Я не стал ему объяснять, что я играл, сказал только, что попробую.
— Ну, вот и чудесно! Конечно, я буду вам платить за работу, меня же нет органиста. Мне даже самому приходится играть во время мессы, но это очень неудобно. Значит, мы с вами сговорились?
И вот я по воскресеньям и выдаю: «Ты сидишь у камина» и прочие вещи. Всем нравится, а мне еще и деньги платят! — И он сказал:
— Пойдем в кафе, выпьем что-нибудь. Я вас угощаю! — Кругом была чудесная природа. Дичь. Горы. Хвойные леса.
На каждый день я получал разные наряды. Но чаще всего я через наклонно стоящую железную сетку просеивал довольно крупную гальку, замешивал ее с цементом. Сетка стояла у входа в туннель, куда уходили рельсы, а на них стояла моя вагонетка. Наполнив раствором, вагонетку гнали по туннелю.
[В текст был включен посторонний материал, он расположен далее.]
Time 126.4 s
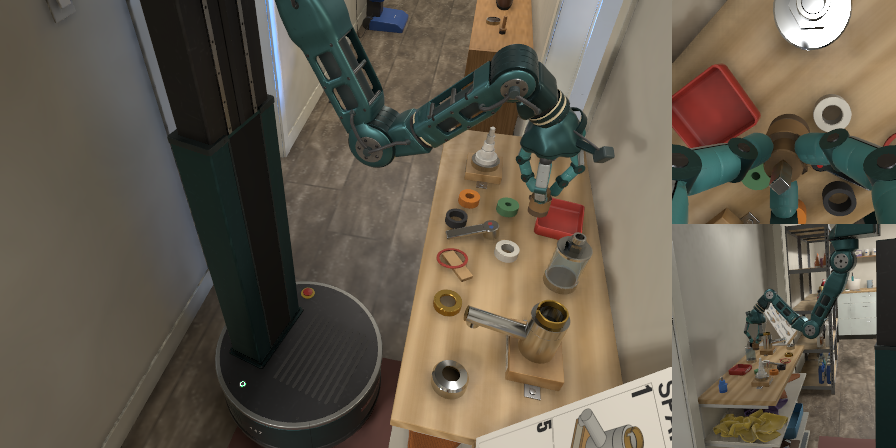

В бараке, где мы жили, располагалась и столовая. Ее держала испанская семья. Муж работал каменщиком, а жена с двумя детьми взрослыми дочками, орудовали в столовой. Они кормили нас три раза в день. Утром, на завтрак, давали кофе с молоком и бутерброды с маслом и сыром. Кто хотел, ел суп. В полдень — обед из двух блюд: жаркое и сладкое. У французов есть народная пословица: вода хороша только для лягушек, и соответственно с этим французы пьют преимущественно очень дешевое девятиградусное вино. В романских странах никто не сядет за стол, если на нем не стоит бутылка «пинара», то есть сухого дешевого легкого вина. За завтраком хозяйка давала нам шопин (пол-литра) этого вина. Его пьют, обычно разбавляя водой. В четыре часа пополудни рабочие обычно в городе забегают в кафе, съедают бутерброд с сыром и стаканом вина. А после работы, вечером, жена подает обед — обычно суп-наполеон, мясной бульон с накрошенными кусками белого хлеба, какое-нибудь мясное блюдо, обязательно отдельно зеленый салат, кусочек сыру и сладкое или фрукты, причем едят все это под шопин «пинара».
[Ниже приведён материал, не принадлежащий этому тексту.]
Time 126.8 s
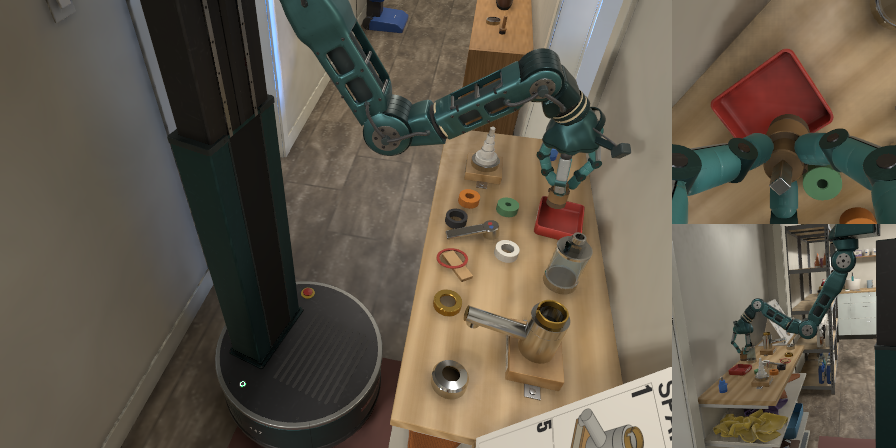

Сколько раз впоследствии приходилось мне бывать у приятелей-французов, настоящих рабочих, но по воскресеньям жены их непременно на второе приготавливали кроликов красном вине, а после обеда мы все вместе отправлялись в соседнее «бистро» и заказывали бокальчик черного кофе «арозе маленькой каплей», то есть с влитой в него маленькой рюмочкой рому. Между прочим, французы уверяли меня, что слово «бистро» произошло от русского слова. Когда в 1812 году русские войска были в Париже, «ле казак рюсс» — «русские казаки» (все русские именовались именно казаками) вбегали в кафе, заказывали консомацию и кричали «Быстро, быстро!» Во французском нет звука «ы». Ударение во всех словах стоит на последнем слоге, и получилось «бистро». Может, это и так.
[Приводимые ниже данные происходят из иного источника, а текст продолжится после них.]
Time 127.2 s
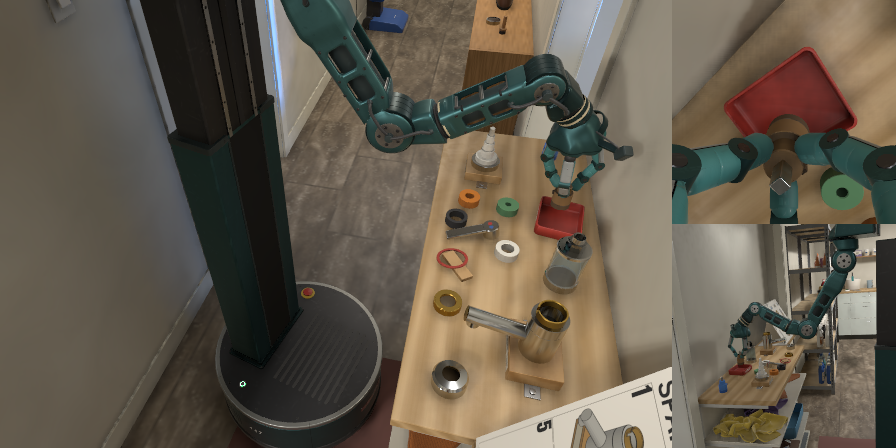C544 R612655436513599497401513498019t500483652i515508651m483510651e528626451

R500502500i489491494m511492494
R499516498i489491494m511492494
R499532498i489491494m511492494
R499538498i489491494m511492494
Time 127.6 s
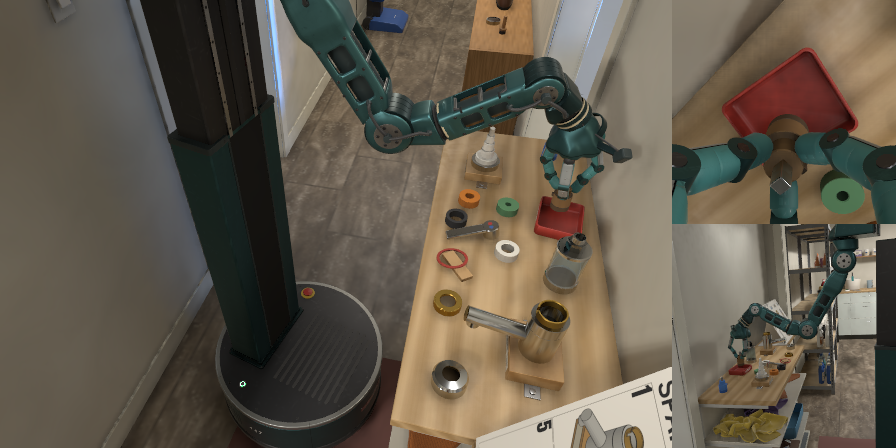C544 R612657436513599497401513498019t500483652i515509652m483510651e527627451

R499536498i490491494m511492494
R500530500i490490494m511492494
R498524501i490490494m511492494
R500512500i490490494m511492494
Я приходил к себе в барак, мылся, переодевался и шел в столовую обедать. После работы аппетит был хорошим, и я съедал три блюда, привыкал есть отдельным блюдом зеленый салат, выпивал свой шопин и заказывал чашечку кофе. В столовой стоял большой лакированный ящик, заводили его, ждали, когда начнутся сначала вздохи, потом какие-то грохочущие звуки и, наконец, появлялся вальс и веселые поляки шли приглашать одну из дочерей хозяйки, хорошенькую испанку Аглаю. И мы все потом танцевали с ней.
Было тепло. Стоял сентябрь. Жить и работать здесь в Оверни, было можно. Но ни отца, ни Андрея условия жизни и работы никак не устраивали. Андрей начал наводить справки и недели через две после нашего приезда заявил нам:
— Друзья мои, мы поедем в Монтаржи — это городок на юге от Парижа, в 126 километрах, там каучуковый завод, большая колония русских. На завод принимают рабочих, и жилищные условия там нормальные, не то, что здесь.
— А как же с нашим контрактом? Ведь мы его подписали на год, — спросил я.
— Это все ерунда! Никто и не спросит. В субботу будет зарплата, мы подаем заявление об увольнении, вечером садимся на поезд и укатываем, а можно и ничего не подавать: сесть на поезд и уехать.
Мы так и решили. Действительно, в субботу мы получили зарплату и вечером уехали в Монтаржи. Я сказал грустно: «Прощай Овернь!»